- Born: 1943 (age 82–83) Madrid, Spain
- Spouse: Jesus Munarriz
- Writing career
- Genres: plays, poetry, essays, fiction

= Lourdes Ortiz =

Spanish writer

Lourdes Ortiz (born 1943, Madrid, Spain) is a Spanish writer of novels, plays, poems and essays. She has worked for several different newspapers and magazines, including El País, El Mundo, and Diario 16, mainly focusing on social and political topics.

==Early life and education==
Oritz was educated in a convent school where she studied philosophy and literature until the age of sixteen. She went on to study geography and history in the Complutense University of Madrid.

== Career ==
Ortiz taught art history at the Royal School of Dramatic Art of Madrid, where she was the director from 1991 to 1993. She has collaborated with different newspapers and magazines including El País, El Mundo, and Diario 16, writing opinion-based columns on social and political issues. In 1999, she began working on a television show called "Así es la Vida", which translates to "This is How Life Is", that accompanied the morning news on the network Telecinco. Despite her involvement in the news industry, Ortiz has stated that she has a greater passion for writing novels rather than newspaper articles. She believes that novels exhibit dimensions of her own time and finds them more challenging to write.

=== Notable works ===
Ortiz is known for her variety of work in drama, poetry, essays, and fiction. One of her most popular novels is Luz de memoria (1976). It tells the story of a man who after suffering an emotional crisis, was admitted to a psychiatric hospital. She subsequently published Picadura mortal (1979) which entails how a detective named Bárbara Arenas investigates the disappearance of a businessman in the Canary Islands. Her next novel, En días como éstos (1981), addresses issues of terrorism and violence. Ortiz then published Magpie (1982), a historical novel about Urraca of León. The story focuses on the dialogue between the queen and the imprisoned monk who brings her food.

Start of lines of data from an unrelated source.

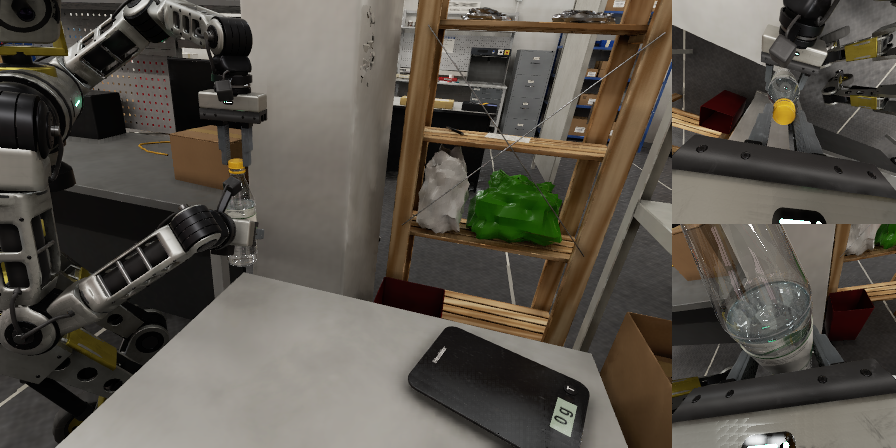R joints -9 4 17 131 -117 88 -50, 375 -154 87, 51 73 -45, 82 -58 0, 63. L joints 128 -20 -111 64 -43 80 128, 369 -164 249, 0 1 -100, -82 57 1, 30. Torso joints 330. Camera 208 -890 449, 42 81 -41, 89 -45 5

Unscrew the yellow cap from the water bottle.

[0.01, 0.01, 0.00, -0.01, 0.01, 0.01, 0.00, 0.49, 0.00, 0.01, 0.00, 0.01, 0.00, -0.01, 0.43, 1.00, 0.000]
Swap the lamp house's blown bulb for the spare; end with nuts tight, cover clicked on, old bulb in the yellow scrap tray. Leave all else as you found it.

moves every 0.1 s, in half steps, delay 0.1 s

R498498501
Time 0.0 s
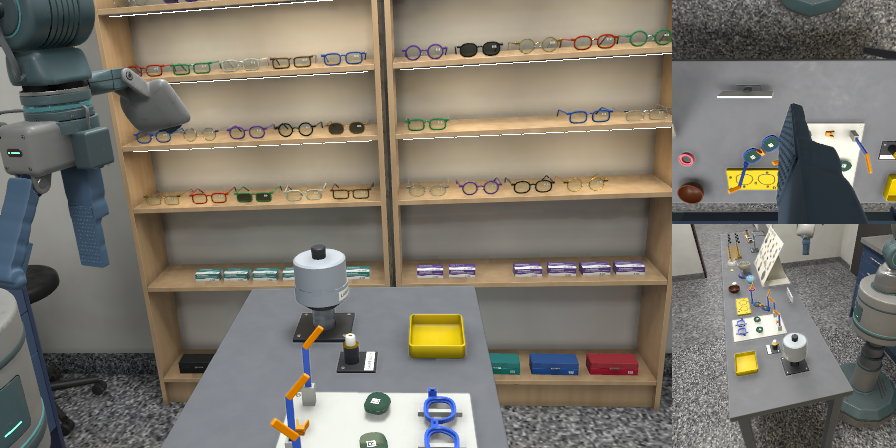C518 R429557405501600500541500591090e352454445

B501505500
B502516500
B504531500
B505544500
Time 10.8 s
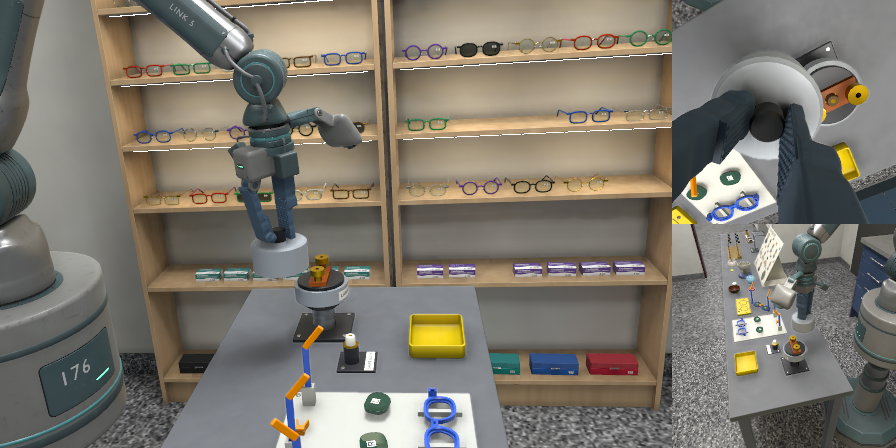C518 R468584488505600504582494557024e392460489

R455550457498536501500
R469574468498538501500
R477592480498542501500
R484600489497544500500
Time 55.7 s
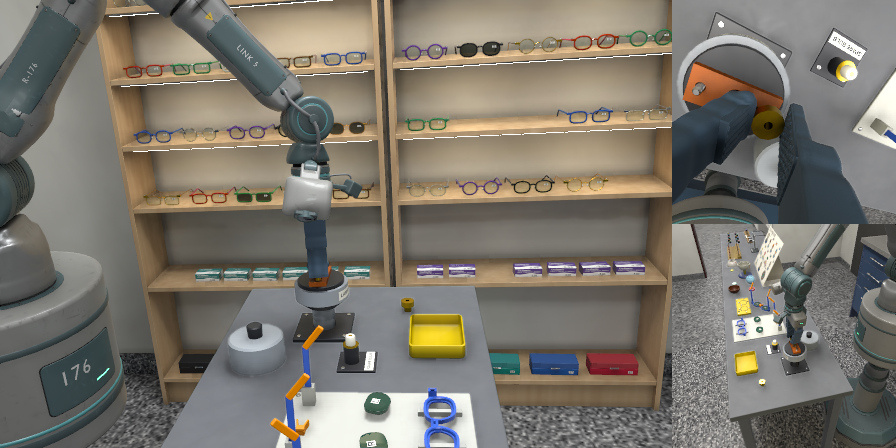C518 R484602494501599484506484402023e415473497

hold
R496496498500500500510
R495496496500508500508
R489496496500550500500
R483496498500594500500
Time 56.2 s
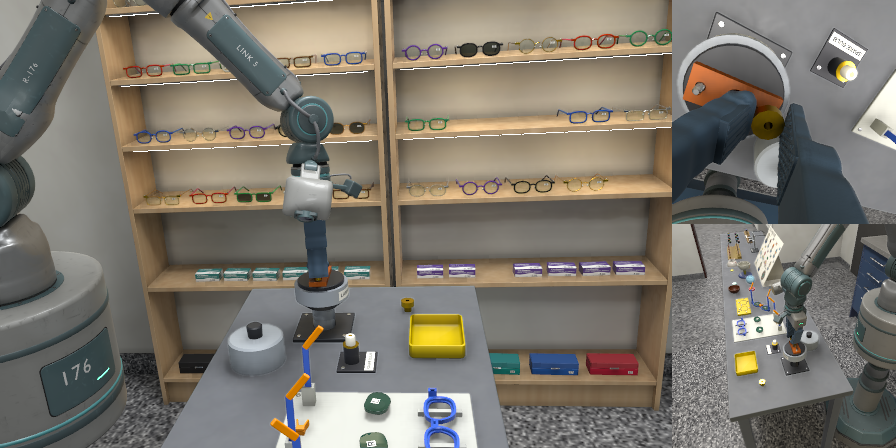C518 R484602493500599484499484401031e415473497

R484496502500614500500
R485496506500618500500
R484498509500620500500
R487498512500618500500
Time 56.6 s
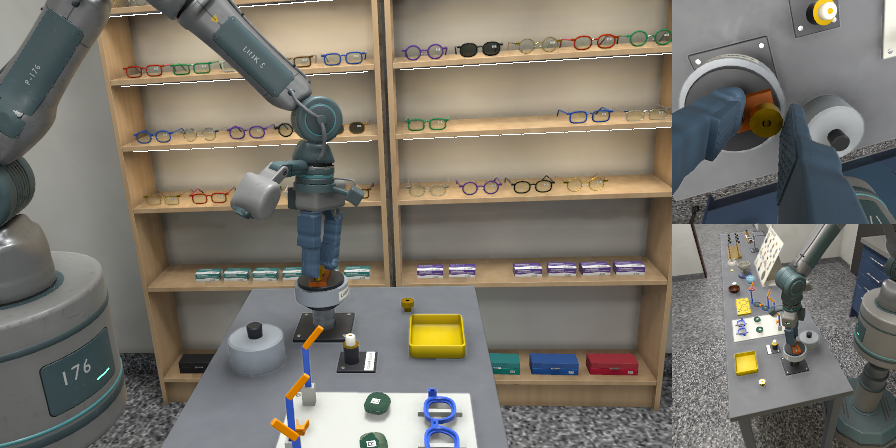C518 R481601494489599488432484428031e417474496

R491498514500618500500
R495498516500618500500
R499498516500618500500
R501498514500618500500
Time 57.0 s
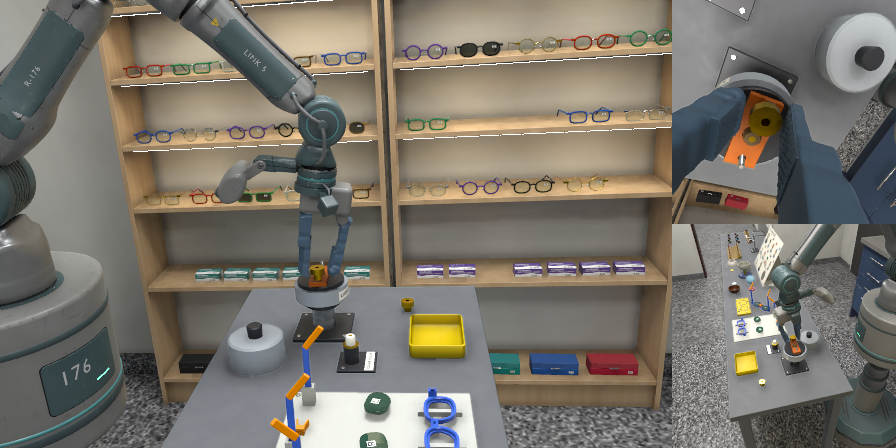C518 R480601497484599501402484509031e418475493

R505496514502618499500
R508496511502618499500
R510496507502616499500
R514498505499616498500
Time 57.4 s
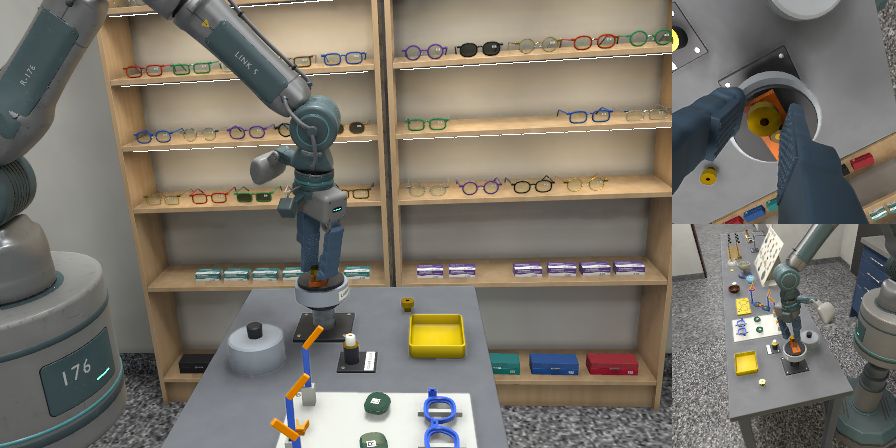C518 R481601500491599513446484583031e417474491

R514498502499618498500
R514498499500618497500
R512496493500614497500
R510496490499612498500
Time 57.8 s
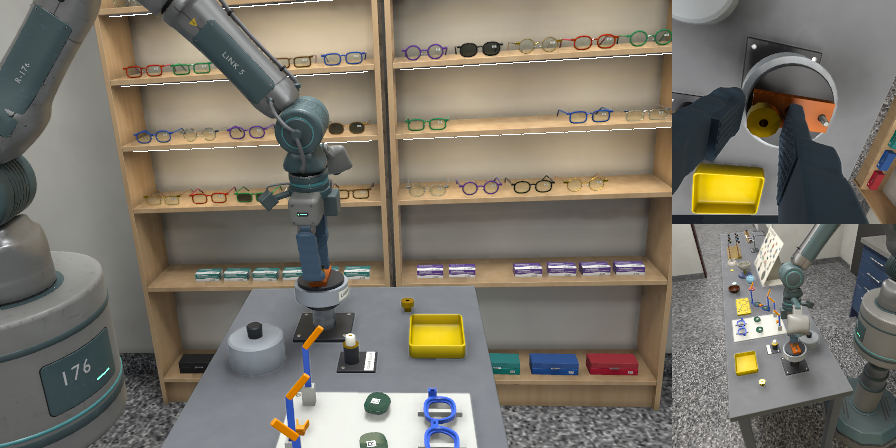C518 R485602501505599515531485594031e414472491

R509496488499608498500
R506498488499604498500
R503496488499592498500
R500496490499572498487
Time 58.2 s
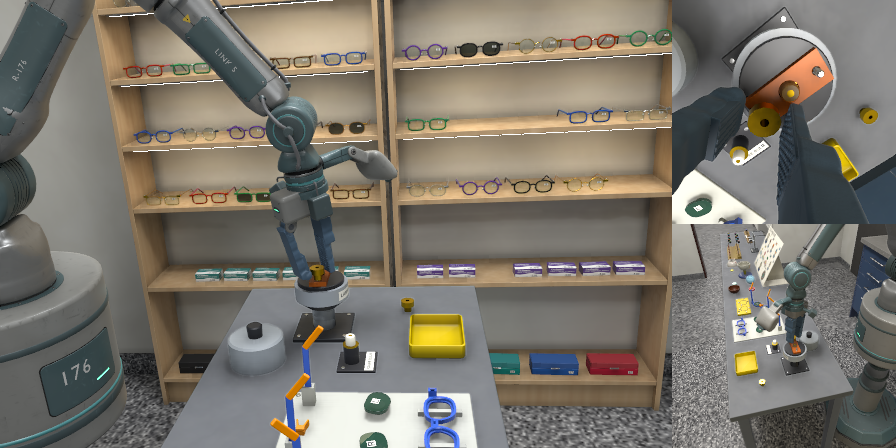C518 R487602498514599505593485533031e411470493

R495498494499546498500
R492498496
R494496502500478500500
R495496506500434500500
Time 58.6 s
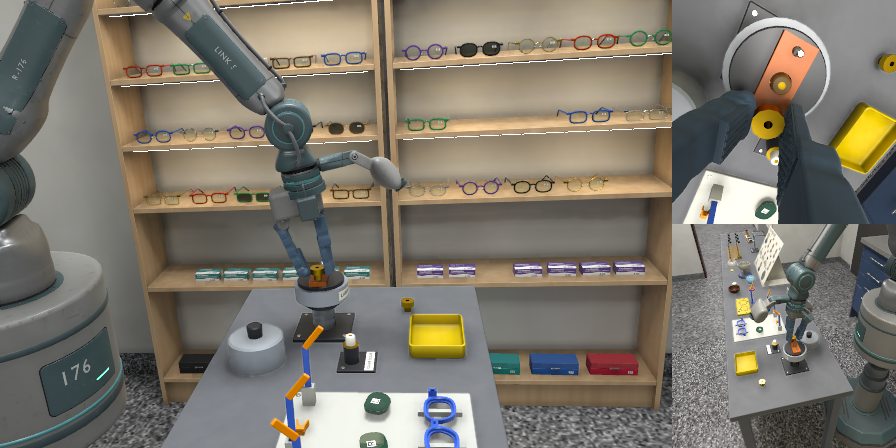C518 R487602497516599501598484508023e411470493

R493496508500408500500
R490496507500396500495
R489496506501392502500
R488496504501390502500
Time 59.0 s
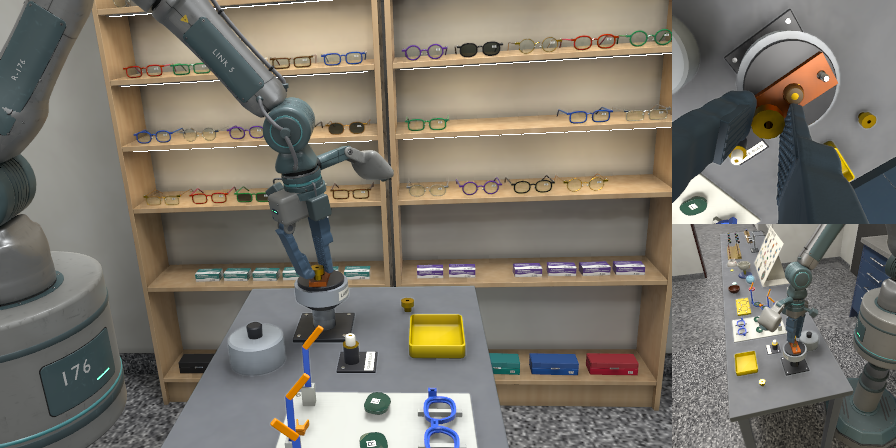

In this novel, the author utilizes archaic language in order to recreate the medieval atmosphere as well as to describe the strong and ambitious nature of the protagonist. Another one of her well-known pieces is Archángeles (1986), which is a reflection on the passage of time, and ironic and retrospective to those who were protagonists in Spain during the 1960s.

==Personal life==
At nineteen years old, she married a poet named Jesus Munarriz, with whom she had a son, and divorced in 1968. She then became partners with philosopher Fernando Savater, and later went on to having relations with actor and writer Daniel Sarasola in the eighties.

==Other works==
Her other novels include Camas (1989), Antes de la batalla (1992), La fuente de la vida (1995), Fatima de los naufragios (1998), La liberated (1998), and Una mirada insólita sobre Pablo y Nerón (1999). In the field of drama, Lourdes Ortiz has published Las murals de Jericó (1980), Penteo (1983), and Fedra (1984). Her novel La fuente de la vida made her the finalist of the Planet Prize. Ortiz has also worked with several publications, has translated books from French and has maintained an active involvement in politics.
- Asco
- Electra
- Los viajeros del futuro
- Escritos políticos de Larra, 1967.
- Andrés García, de 19 años de edad, 1969.
- Comunicación y crítica. Madrid: Pablo del Río, 1977.
- Conocer a Rimbaud y su obra. Barcelona: Dopesa, 1979.
- La caja de lo que pudo ser. Madrid: Altea, S.A. de Ediciones-Grupo Santillana, 1981. Cuentos.
- Paisajes y figuras
- Doce relatos de mujeres
- Navajo, Ymelda (ed.) Madrid: Alianza, 1982.
- El Cairo. Barcelona: Grijalbo, 1985.
- Yudita, 1988.
- Alicia
- Los motivos de Circe. Madrid: Ediciones del Dragón, 1988.
- Cenicienta y otros relatos. Madrid: Compañía Europea de Comunicaciones e Información, 1991.
- Los motivos de Circe; Yudita. Madrid: Castalia, 1991.
- El inmortal
- El cascabel al gato. Ciudad Real: Ñaque Editora, 1996.
- El puente. Cuento. En: Érase una vez la paz. Barcelona: Planeta, 1996, pp. 165–166.
- El sueño de la pasión:Los cambios en la concepción y la expresión amorosa a través de los grandes textos literarios de la tradición occidental, 1997.
- Fátima de los naufragios: Relatos de tierra y mar, 1998.
- Dánae, 2000.
- CruciGama, 2000.
- Cara de niño, 2002.
- Impacto y pavor, 2003.
- Don Juan, el deseo y las mujeres, 2007.